I have heard from many “strangers” who read the book, enjoyed it and gained something from it, including a psychologist who says he uses it as therapy, a highly devout woman doing work in a Buddhist monastery, a person walking down the streets of London who happened to see that the person coming toward her was also carrying a copy of this book. With Amazon you reach the world – with blogs you reach the world. For me, sitting here at my computer or painting in my studio, that is an intoxicating phenomenon. I have so much to say, and thank you profoundly for listening.

(Oh and as a side note – They say the sincerest form of flattery is to copy – and we have had that experience with our book in a publication that did not just borrow our idea but was bold enough to use my exact phrasing from the back cover of the book. If you check the dates of publication it is obvious who is copying who…and so was I flattered? Not so much. Not in the least. Was I angry? Much. What is that old quote? The one that says, “Be Yourself – everyone else is already taken.” Well hell yes, of course.)

The Day of Epiphany, January 6th. approaches I wanted to honor it with this blog. According to Wikipedia, the Day of Epiphany is defined this way:

  • Epiphany (feeling), an experience of sudden and striking realization
  • Epiphany (religion), the appearance of a deity to a human, known as theophany
  • Hierophany, an epiphany or manifestation of the sacred more broadly defined than a theophany
  • Darśana, Hindu term commonly used for “visions of the divine”

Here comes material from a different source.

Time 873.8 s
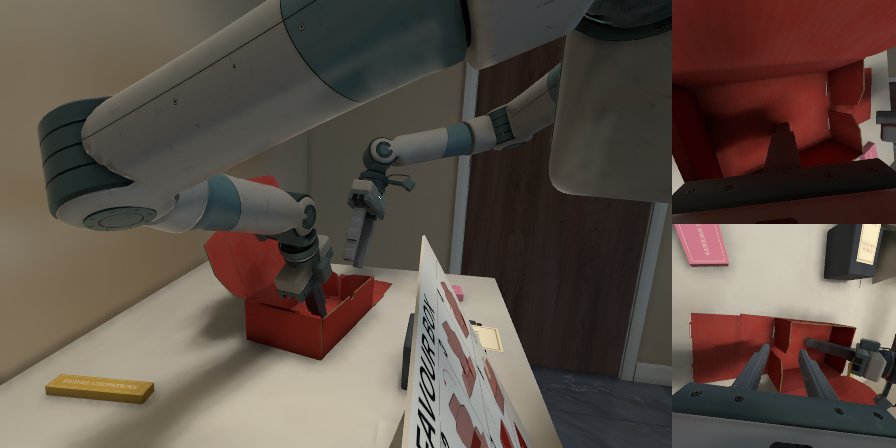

I prefer to reference the modern definition of epiphany when I write about it – the “light bulb” effect when a piece of life-changing inspiration or information comes to you in a moment of grand realization. You have had that happen – I know you have. It is both shocking and welcomed – sometimes the “knowing” percolates up through your consciousness over a period of time and gently but powerfully gains your attention – at other times the message might strike you instantaneously like a bolt of lightening. The common thread is that an epiphany brings information – an enlightening message of some variety – that you did not have before. A missing piece in your plans. And you needed it to move forward. It is of great help to you and utmost importance that you pay attention to it.

There are some keys to accommodating the arrival of the coveted epiphany – the best one is to remain open and present, living in the now, aware and alert to all possibilities. Keep a receptive mind, engaged and involved in life. Be hopeful. Have faith.

The creative epiphany – read about it. Listen. Have one.